Spice Pickled Burdock Root is a modern British recipe for classic preserve of parboiled burdock root pieces preserved in spiced malt vinegar. The full recipe is presented here and I hope you enjoy this classic British version of: Spice Pickled Burdock Root.

prep time

20 minutes

cook time

20 minutes

Total Time:

40 minutes

Additional Time:

(+2 weeks maturing)

Makes:

1 jar

Rating: 4.5 star rating

Tags : Wild FoodSpice RecipesBritish Recipes



Burdock root is another wild food that lends itself well to picling in spiced and sweetened vinegar. After preparing and pickling in this way the burdock root can be served raw as an accompaniment or in a salad.

Ingredients:

3 burdock roots
400ml malt vinegar
2 tbsp sugar
1/2 tsp black peppercorns
1/2 tsp mustard seeds
1/4 tsp coriander seeds
2 cloves
4 allspice berries
2 slices of fresh ginger

Method:

Peel and wash the burdock root, then cut into slivers large enough to fit in your pickling jar. Bring a pan of salted water to a boil, add the burdock root pieces and boil for 5 minutes. Drain in a colander, refresh in cold water, pat dry then pack in a sterilized and warmed pickling jar.

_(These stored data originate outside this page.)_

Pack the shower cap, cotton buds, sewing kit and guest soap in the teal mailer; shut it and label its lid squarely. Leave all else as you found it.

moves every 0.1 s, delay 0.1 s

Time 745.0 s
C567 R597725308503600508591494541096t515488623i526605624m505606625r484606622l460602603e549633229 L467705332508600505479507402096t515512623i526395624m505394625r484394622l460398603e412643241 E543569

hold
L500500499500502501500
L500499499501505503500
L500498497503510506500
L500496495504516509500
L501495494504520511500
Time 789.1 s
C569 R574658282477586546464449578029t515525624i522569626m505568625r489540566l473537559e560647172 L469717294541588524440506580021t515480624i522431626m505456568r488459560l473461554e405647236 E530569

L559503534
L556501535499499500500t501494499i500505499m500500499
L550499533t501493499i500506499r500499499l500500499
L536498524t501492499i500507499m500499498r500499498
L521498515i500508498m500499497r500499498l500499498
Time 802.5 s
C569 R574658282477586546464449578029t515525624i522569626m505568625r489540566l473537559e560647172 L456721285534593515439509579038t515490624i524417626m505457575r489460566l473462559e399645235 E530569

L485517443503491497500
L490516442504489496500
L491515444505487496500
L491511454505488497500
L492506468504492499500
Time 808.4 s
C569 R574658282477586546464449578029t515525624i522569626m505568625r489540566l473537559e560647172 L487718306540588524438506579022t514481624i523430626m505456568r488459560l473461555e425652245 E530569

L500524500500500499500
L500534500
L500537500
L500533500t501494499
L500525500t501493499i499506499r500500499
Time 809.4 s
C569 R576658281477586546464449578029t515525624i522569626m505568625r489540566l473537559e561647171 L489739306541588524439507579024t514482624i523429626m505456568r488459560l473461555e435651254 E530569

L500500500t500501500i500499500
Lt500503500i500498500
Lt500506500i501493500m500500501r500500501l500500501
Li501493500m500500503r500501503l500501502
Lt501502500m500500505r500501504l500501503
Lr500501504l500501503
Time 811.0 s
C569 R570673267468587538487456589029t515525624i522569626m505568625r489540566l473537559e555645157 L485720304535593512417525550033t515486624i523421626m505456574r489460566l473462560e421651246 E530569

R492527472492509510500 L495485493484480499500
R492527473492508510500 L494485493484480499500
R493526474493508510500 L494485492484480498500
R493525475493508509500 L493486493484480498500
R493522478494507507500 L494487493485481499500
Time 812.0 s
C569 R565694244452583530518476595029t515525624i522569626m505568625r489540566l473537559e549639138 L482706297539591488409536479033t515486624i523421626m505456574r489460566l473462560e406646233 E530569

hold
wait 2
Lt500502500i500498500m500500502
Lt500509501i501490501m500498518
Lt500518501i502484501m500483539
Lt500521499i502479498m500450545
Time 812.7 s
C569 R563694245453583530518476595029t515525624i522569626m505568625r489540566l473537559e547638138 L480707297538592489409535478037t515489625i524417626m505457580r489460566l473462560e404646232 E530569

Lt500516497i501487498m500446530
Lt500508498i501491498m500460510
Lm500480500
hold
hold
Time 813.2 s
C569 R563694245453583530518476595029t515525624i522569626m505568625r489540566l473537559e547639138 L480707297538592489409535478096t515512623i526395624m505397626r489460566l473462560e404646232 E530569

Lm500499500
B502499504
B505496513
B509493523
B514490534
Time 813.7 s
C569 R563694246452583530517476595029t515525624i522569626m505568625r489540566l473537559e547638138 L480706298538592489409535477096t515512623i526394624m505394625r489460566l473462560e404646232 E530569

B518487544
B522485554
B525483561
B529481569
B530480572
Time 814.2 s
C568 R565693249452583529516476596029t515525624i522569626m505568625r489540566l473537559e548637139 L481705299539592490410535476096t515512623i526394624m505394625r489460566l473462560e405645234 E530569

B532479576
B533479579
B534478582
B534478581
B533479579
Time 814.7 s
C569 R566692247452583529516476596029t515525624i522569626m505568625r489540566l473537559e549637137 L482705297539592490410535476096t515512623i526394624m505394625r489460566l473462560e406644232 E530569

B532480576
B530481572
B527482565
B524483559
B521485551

Combine the vinegar, sugar, salt and spices in a pan. Heat gently until the sugar dissolves then bring just to a boil then take off the heat and set aside for 10 minutes to infuse.

Pour the still hot vinegar over the burdock root pieces, ensuring they are all covered but leaving a 2cm head space. Secure the lid then set aside to cool before labelling and storing.

Allow to mature for at leaast 2 weeks before using. Once opened store in the refrigerator.